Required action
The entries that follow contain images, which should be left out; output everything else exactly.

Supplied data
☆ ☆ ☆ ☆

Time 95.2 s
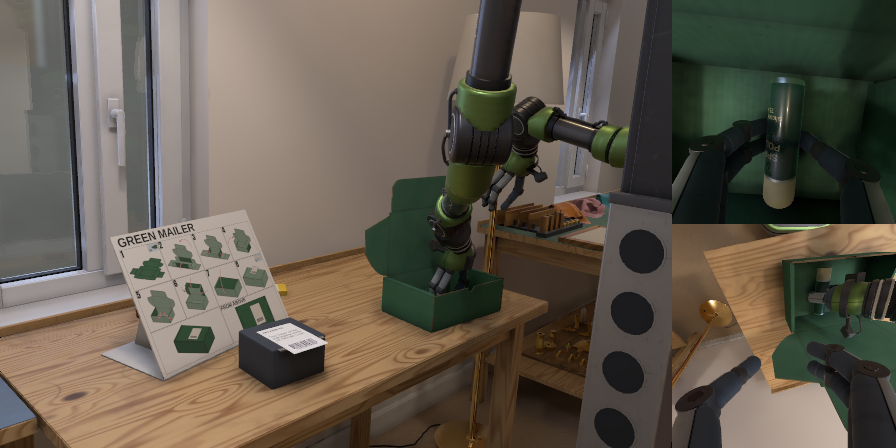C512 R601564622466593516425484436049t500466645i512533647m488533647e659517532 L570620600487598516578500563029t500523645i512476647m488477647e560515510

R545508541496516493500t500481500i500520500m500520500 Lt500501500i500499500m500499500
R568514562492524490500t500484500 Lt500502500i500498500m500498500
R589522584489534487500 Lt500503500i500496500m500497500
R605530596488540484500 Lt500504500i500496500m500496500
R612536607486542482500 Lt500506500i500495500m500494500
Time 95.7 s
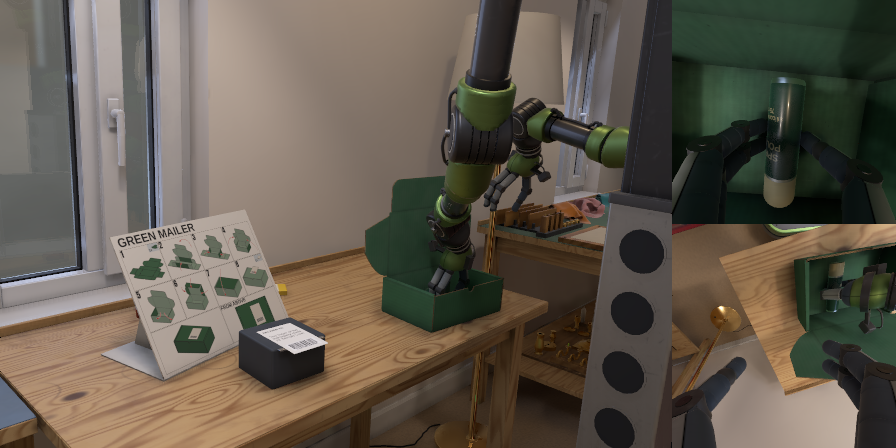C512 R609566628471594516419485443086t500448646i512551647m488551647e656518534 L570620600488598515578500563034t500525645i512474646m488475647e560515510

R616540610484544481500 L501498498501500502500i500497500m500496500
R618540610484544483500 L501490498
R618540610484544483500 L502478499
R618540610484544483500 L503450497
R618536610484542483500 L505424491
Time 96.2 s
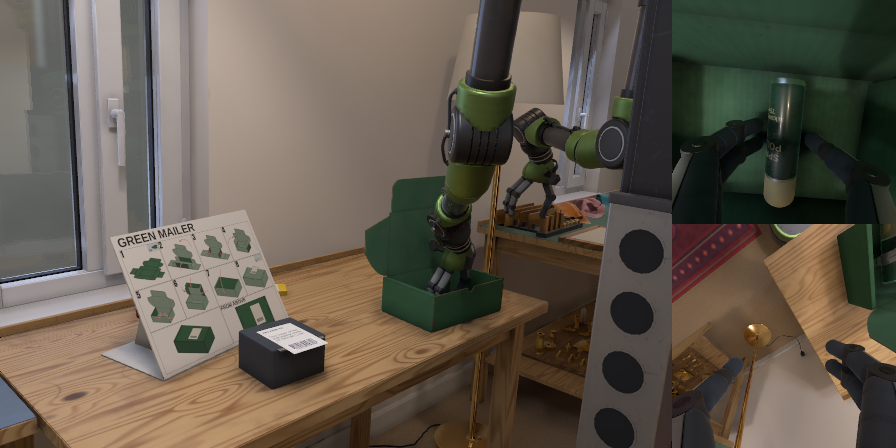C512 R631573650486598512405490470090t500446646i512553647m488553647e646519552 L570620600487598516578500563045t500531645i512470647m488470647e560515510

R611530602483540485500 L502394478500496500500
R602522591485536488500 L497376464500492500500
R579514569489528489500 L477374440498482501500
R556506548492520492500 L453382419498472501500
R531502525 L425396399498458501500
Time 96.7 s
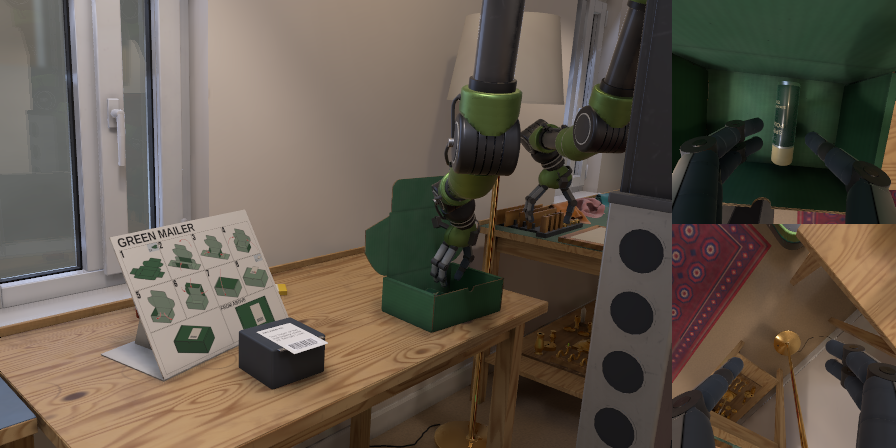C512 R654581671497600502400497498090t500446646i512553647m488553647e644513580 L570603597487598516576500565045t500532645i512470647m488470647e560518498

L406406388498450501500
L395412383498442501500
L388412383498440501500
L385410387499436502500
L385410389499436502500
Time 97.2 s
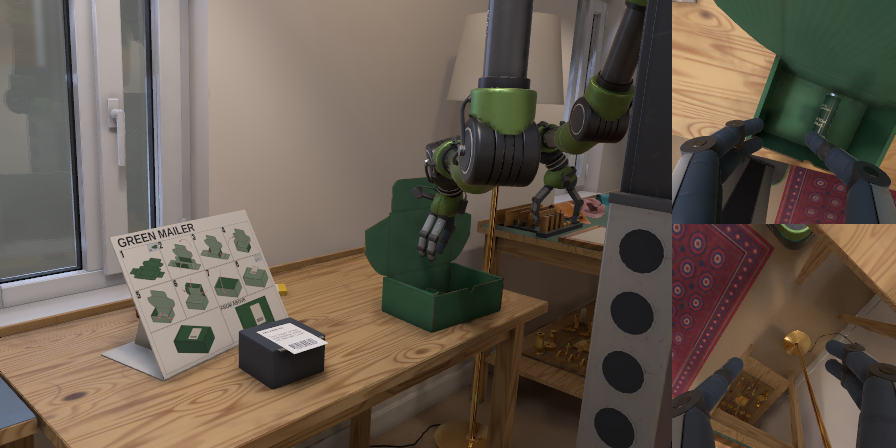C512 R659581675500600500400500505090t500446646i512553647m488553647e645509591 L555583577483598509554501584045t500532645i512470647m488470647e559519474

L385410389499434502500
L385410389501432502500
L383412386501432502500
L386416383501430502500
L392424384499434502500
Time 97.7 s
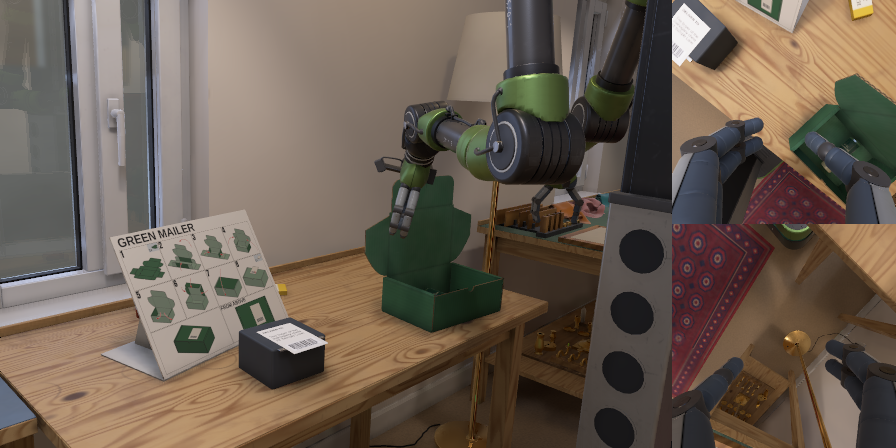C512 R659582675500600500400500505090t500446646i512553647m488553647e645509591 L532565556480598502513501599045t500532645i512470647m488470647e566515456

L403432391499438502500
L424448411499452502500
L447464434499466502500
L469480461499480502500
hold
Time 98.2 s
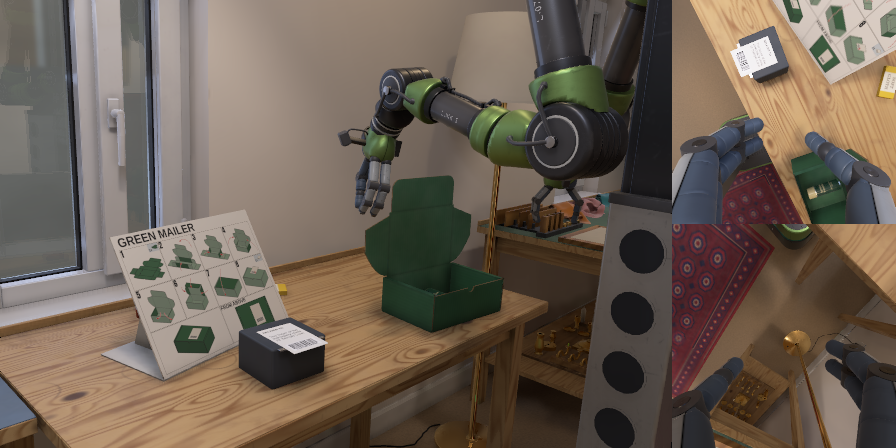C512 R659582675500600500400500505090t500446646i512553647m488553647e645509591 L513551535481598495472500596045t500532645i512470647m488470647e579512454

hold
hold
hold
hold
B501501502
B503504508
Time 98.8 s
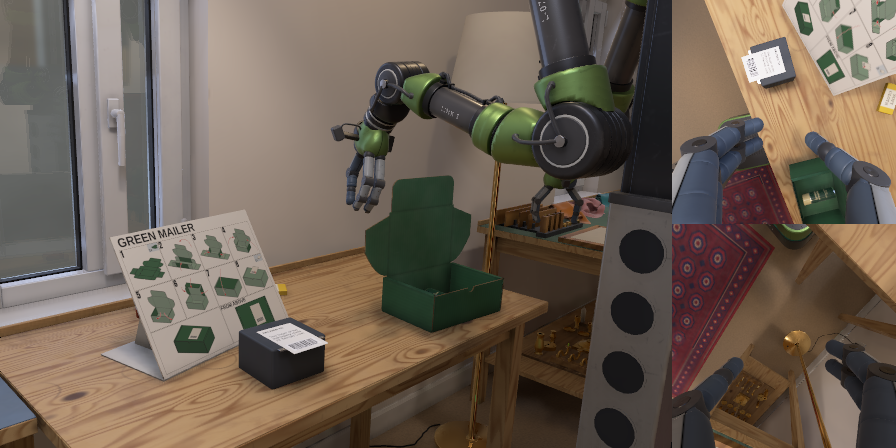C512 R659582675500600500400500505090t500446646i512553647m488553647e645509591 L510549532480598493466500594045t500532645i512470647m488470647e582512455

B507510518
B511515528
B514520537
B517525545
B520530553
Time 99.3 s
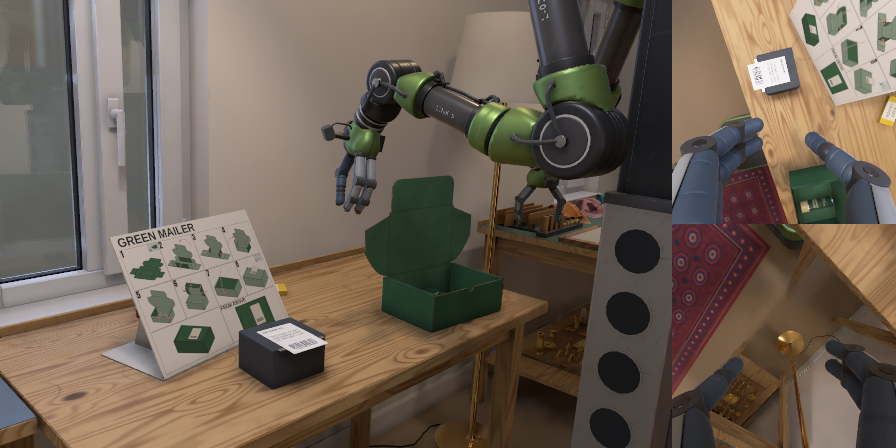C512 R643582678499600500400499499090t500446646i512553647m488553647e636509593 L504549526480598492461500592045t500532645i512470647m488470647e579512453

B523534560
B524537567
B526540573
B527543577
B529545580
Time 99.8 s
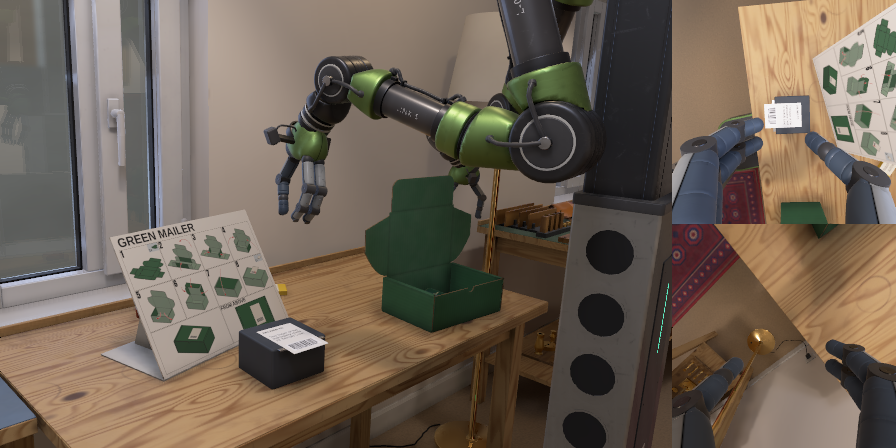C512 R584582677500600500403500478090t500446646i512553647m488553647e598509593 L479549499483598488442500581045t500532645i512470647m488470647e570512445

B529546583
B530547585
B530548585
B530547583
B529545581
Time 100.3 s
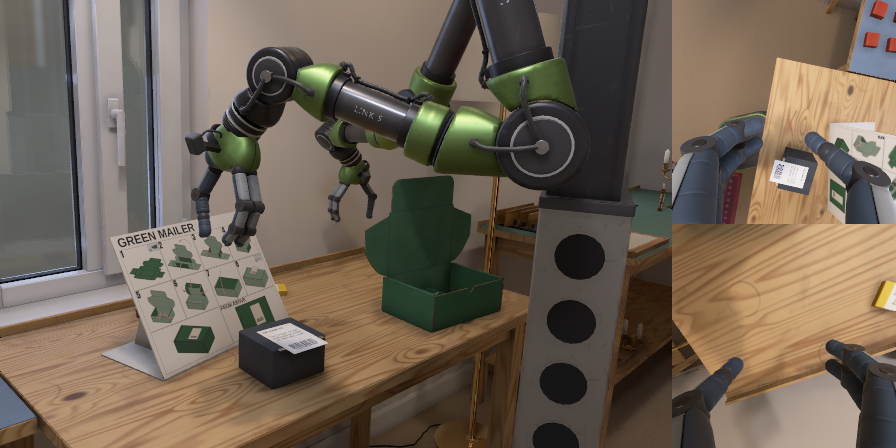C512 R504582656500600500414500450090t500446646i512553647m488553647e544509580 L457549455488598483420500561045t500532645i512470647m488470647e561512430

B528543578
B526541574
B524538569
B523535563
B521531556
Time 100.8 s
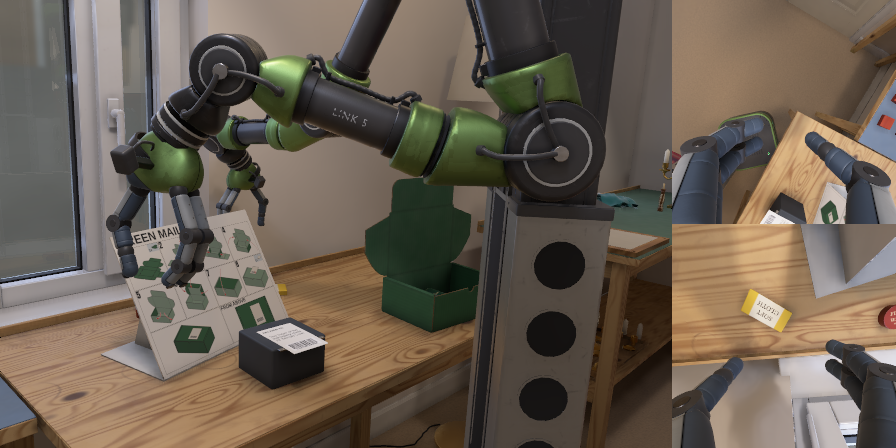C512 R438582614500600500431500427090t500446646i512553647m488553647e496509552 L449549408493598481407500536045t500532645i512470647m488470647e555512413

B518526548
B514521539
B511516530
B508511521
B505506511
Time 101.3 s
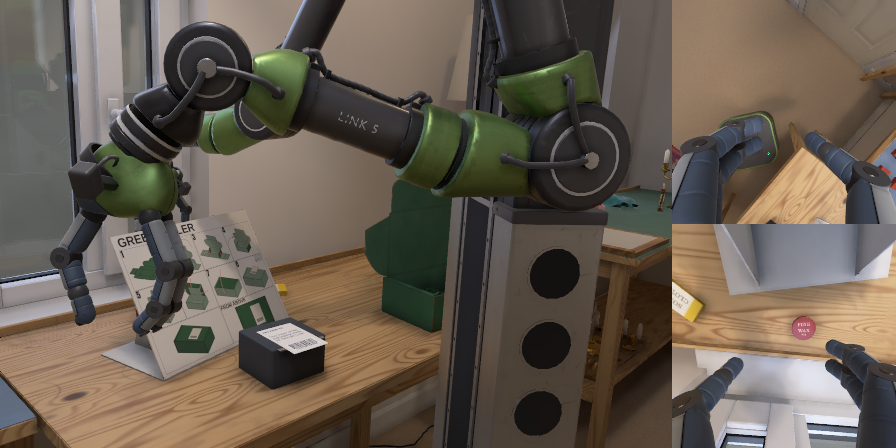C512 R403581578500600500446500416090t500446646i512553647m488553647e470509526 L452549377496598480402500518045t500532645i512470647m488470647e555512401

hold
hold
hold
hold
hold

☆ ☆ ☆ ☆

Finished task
Time 95.2 s
C512 R601564622466593516425484436049t500466645i512533647m488533647e659517532 L570620600487598516578500563029t500523645i512476647m488477647e560515510

R545508541496516493500t500481500i500520500m500520500 Lt500501500i500499500m500499500
R568514562492524490500t500484500 Lt500502500i500498500m500498500
R589522584489534487500 Lt500503500i500496500m500497500
R605530596488540484500 Lt500504500i500496500m500496500
R612536607486542482500 Lt500506500i500495500m500494500
Time 95.7 s
C512 R609566628471594516419485443086t500448646i512551647m488551647e656518534 L570620600488598515578500563034t500525645i512474646m488475647e560515510

R616540610484544481500 L501498498501500502500i500497500m500496500
R618540610484544483500 L501490498
R618540610484544483500 L502478499
R618540610484544483500 L503450497
R618536610484542483500 L505424491
Time 96.2 s
C512 R631573650486598512405490470090t500446646i512553647m488553647e646519552 L570620600487598516578500563045t500531645i512470647m488470647e560515510

R611530602483540485500 L502394478500496500500
R602522591485536488500 L497376464500492500500
R579514569489528489500 L477374440498482501500
R556506548492520492500 L453382419498472501500
R531502525 L425396399498458501500
Time 96.7 s
C512 R654581671497600502400497498090t500446646i512553647m488553647e644513580 L570603597487598516576500565045t500532645i512470647m488470647e560518498

L406406388498450501500
L395412383498442501500
L388412383498440501500
L385410387499436502500
L385410389499436502500
Time 97.2 s
C512 R659581675500600500400500505090t500446646i512553647m488553647e645509591 L555583577483598509554501584045t500532645i512470647m488470647e559519474

L385410389499434502500
L385410389501432502500
L383412386501432502500
L386416383501430502500
L392424384499434502500
Time 97.7 s
C512 R659582675500600500400500505090t500446646i512553647m488553647e645509591 L532565556480598502513501599045t500532645i512470647m488470647e566515456

L403432391499438502500
L424448411499452502500
L447464434499466502500
L469480461499480502500
hold
Time 98.2 s
C512 R659582675500600500400500505090t500446646i512553647m488553647e645509591 L513551535481598495472500596045t500532645i512470647m488470647e579512454

hold
hold
hold
hold
B501501502
B503504508
Time 98.8 s
C512 R659582675500600500400500505090t500446646i512553647m488553647e645509591 L510549532480598493466500594045t500532645i512470647m488470647e582512455

B507510518
B511515528
B514520537
B517525545
B520530553
Time 99.3 s
C512 R643582678499600500400499499090t500446646i512553647m488553647e636509593 L504549526480598492461500592045t500532645i512470647m488470647e579512453

B523534560
B524537567
B526540573
B527543577
B529545580
Time 99.8 s
C512 R584582677500600500403500478090t500446646i512553647m488553647e598509593 L479549499483598488442500581045t500532645i512470647m488470647e570512445

B529546583
B530547585
B530548585
B530547583
B529545581
Time 100.3 s
C512 R504582656500600500414500450090t500446646i512553647m488553647e544509580 L457549455488598483420500561045t500532645i512470647m488470647e561512430

B528543578
B526541574
B524538569
B523535563
B521531556
Time 100.8 s
C512 R438582614500600500431500427090t500446646i512553647m488553647e496509552 L449549408493598481407500536045t500532645i512470647m488470647e555512413

B518526548
B514521539
B511516530
B508511521
B505506511
Time 101.3 s
C512 R403581578500600500446500416090t500446646i512553647m488553647e470509526 L452549377496598480402500518045t500532645i512470647m488470647e555512401

hold
hold
hold
hold
hold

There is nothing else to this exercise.